CELL CLASSIFICATION IN MACHINE LEARNING

AUTHOR: JENEEFA T

INTRODUCTION:

Machine Learning is a part of Artificial Intelligence. It is the study of computer algorithms that improve automatically by experience and by the use of data through predictions. The algorithms are widely used in variety of applications such as medicine, computer vision etc. Machine learning techniques such as deep learning enable the algorithm to make use of automatic feature learning based on datasets alone, so that the algorithm can able to combine multiple feature of input data into more abstract set of features from which to conduct further learning. Convolution Neural Network (CNN) is a class of deep neural network widely used for image processing and also inspired in biological process. Several studies revealed that in cell classification CNN performed well than human experts.

CELL CLASSIFICATION:

Cell Classification plays a vital role in medical science such as medical diagnosis, disease prevention and even in personalized treatment. But the challenging part is classifying different types of cell with high precision and accuracy. The accuracy of cell classification can reduced by some detrimental effects such as the variations in illumination, difference in shape and size and also due to impacts by external environment. Recently machine learning has been developed rapidly in the field of biology and medicine. It is also used to analysis tissue specimens, medical image analysis, and even in cell classification based on cell images. However this classification can be done based on bright-field microscopic image datasets and cannot able to reflect different types of cells.

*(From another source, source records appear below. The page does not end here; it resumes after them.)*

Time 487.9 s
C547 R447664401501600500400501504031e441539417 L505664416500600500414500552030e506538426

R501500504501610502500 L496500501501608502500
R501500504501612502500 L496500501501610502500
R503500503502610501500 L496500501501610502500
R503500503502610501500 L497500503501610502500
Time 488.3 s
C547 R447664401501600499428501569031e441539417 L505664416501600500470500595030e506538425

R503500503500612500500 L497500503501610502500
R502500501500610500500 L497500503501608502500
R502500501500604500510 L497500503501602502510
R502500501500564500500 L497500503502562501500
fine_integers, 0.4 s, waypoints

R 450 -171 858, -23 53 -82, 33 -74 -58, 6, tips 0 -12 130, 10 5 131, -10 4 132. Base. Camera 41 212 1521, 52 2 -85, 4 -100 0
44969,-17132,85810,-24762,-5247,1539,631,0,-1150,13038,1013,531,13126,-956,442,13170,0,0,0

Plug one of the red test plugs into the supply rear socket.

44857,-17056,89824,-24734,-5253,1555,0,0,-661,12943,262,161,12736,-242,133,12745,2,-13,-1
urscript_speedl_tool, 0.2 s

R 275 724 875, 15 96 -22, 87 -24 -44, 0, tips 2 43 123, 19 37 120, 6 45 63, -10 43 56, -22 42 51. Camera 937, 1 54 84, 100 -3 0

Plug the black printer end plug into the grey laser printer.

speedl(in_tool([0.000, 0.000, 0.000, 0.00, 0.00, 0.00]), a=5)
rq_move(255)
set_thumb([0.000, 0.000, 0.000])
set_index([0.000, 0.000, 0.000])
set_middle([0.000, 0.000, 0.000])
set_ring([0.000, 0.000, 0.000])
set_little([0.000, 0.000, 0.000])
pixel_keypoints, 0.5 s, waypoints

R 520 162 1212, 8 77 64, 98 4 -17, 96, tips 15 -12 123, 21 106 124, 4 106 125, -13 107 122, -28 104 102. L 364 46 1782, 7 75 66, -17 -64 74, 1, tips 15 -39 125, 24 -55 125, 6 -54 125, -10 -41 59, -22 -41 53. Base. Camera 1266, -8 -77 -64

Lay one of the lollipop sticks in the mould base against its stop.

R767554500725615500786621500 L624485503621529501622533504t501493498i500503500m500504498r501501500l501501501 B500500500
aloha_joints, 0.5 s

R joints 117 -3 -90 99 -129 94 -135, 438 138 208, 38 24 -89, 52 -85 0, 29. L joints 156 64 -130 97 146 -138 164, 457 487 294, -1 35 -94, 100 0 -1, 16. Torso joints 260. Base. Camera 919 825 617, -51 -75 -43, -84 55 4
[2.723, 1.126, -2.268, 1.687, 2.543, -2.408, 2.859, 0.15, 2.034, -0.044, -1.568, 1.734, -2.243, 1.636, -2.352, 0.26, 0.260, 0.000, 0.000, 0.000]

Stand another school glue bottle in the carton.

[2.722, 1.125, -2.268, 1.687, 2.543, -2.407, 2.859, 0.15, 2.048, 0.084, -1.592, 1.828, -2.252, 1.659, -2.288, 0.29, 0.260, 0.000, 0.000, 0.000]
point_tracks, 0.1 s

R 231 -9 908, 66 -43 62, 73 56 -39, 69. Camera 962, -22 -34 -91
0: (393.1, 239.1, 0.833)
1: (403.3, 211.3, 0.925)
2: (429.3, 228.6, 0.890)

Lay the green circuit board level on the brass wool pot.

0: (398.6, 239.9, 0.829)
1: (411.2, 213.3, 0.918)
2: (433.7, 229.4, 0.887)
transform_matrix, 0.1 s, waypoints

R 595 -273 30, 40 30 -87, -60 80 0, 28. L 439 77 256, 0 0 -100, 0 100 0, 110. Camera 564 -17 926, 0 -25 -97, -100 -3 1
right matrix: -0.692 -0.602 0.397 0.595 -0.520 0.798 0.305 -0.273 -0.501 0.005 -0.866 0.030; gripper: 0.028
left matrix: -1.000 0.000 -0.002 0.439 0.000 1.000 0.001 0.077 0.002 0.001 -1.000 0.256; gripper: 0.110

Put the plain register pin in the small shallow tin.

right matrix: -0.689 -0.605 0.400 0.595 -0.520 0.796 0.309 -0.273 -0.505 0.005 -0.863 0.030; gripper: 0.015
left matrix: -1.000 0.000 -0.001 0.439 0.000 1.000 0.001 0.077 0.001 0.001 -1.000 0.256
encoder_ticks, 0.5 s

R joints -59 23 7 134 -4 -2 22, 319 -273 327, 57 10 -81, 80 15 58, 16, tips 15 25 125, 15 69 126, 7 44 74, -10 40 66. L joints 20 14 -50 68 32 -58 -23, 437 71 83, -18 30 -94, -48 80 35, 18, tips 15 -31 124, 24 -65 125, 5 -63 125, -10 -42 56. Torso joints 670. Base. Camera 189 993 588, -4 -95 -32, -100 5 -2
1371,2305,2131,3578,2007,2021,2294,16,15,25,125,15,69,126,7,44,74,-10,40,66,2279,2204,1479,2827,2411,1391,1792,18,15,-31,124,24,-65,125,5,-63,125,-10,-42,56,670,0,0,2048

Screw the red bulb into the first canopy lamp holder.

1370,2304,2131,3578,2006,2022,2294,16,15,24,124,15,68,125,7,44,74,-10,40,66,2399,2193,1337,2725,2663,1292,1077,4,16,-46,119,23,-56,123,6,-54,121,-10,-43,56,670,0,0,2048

CONVOLUTIONAL NEURAL NETWORK (CNN):

What is CNN:

Convolution Neural Network is a class of deep neural network and is most commonly applied to analyze visual imagery. They are the regularized versions of multilayer perceptions. These perceptions usually means fully connected networks , that is each neuron in one layer is connected to every neuron in next layer. CNN uses pre-processing techniques like other image processing algorithms

CNN Components:

CNN is made up of one input layer, with multiple hidden layers and an output layer. It allows greater extraction of features from the input images. Unlike the classical models, CNN take the input data train them and classify them automatically. The principal components of CNN are:

• Convolutional layer

• Activation layer

• Pooling

• Flattening

• Fully Connection

CELL CLASSIFICATION IN CNN:

Figure 2: cell classification process in CNN

• PREPROCESSING:

It is a preliminary processing of data for further analysis by extracting data from a larger set and filtering it for various reasons and combining these sets of data for further processing.

• CONVOLUTIONAL:

The process is defined in the equation:

The convolution layer consists of input images and filter. Thus the input images are convolving by filter with padding, no of filter and stride. The filter called as spatial extent and the output image called as feature maps.

• ACTIVATION FUNCTION:

The activation function is applied after every convolutional layer. It introduces non linearity function after the convolution. The commonly used activation layer is Rectified Linear Unit (ReLU).

• POOLING LAYER:.

Because of more information convolution layer become redundant, so that it will produce similar values in the output. To avoid this, the output is passed to the pooling layer to reduce the size of the input data. It can be done by operations like max, sum and average.

• FLATTENING:

It is between the convolutional and fully connected layer. It can transform a multi-dimensional matrix into the vector form.

• FULLY CONNECTED LAYER:

This layer is used to do prediction of classes. Based on the training set it classifies input images into varies classes. For classification it uses an activation function like softmax or sigmoid.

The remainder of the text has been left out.